Criminal Justice

Offenders in California Get Saddled with Thousands of Dollars in Court Fees. This Bill Would Stop That.

A study shows that when these fees hit low-income offenders, they wreck their lives—and also don't even get paid.


Criminal convictions can come with significant fines and fees—and not just the kind where you're "paying for your crime." Criminal defendants get overloaded with administrative court fees, thanks to the government's desire to fund a massive criminal justice system without forcing all the costs onto taxpayers. In California counties, this can add up to thousands of dollars. And when you throw those costs at low-income people, they often find themselves unable to pay that money.

This creates two big problems. First, it makes it harder for poor people to get back in the clear, to clean up their act (assuming they've been convicted of an actual crime that harms other people, as opposed to some vice nonsense), and to live stable lives. Second, because they're poor, they cannot actually pay these fees, and so the expected revenue doesn't actually show up in budgets. So they don't even end up sparing the taxpayers these costs.

State Sen. Holly Mitchell (D–Los Angeles) wants to change that. You may recall Mitchell from her legislation scaling back civil asset forfeiture abuse. Now she's introduced SB-144, which aims to roll back the court-fee burden. The bill would delete most court administrative fees and forgive a lot of the existing debts.

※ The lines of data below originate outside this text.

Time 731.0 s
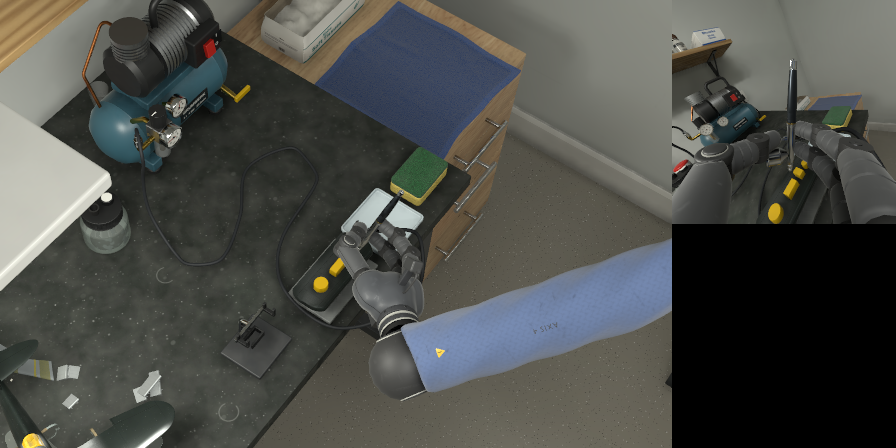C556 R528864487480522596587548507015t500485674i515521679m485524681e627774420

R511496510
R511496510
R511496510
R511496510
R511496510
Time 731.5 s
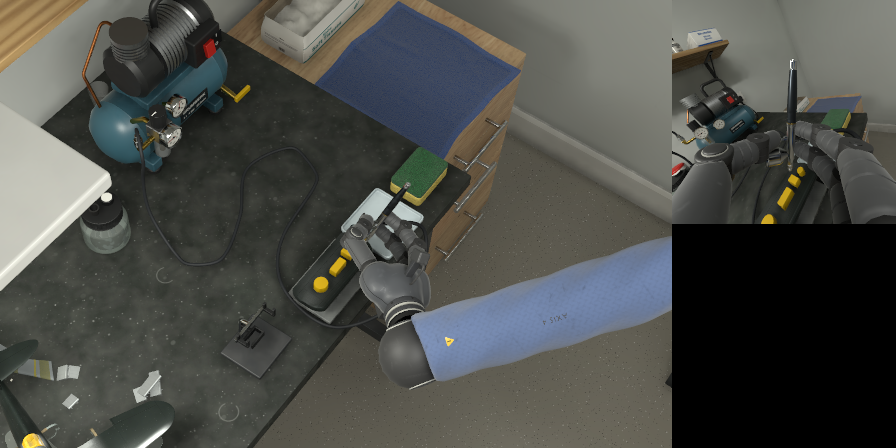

Mitchell explained the problems of California's administrative fees in a recent op-ed:

Despite its progressive reputation, California imposes financial burdens and barriers—including administrative fees, surcharges, and penalty assessments—on people who have gone through the legal system and are striving to move forward with their lives. These additional impositions are extraordinarily burdensome and undermine the economic security of low-income families and families of color who simply cannot afford to pay them.

In Los Angeles County, for example, someone with a three-year term of probation accumulates over $5,500 in probation administrative fees alone—fees that drive people into debt and push families deeper into poverty.

These fees are often collected through wage garnishments or interceptions of tax refunds, and this naturally drives many people into work paid under the table.

Many of these counties do not, in fact, cover the costs of their justice systems through these administrative fees. A report from the Office of the Treasurer and Tax Collector for the City and County of San Francisco found that the collection rate on these fees is absolutely abysmal. In the San Francisco area, they collected a mere 17 percent of the administrative fees imposed on offenders. San Francisco has failed to collect more than $12 million out of $15.8 million in probation fees imposed over six years.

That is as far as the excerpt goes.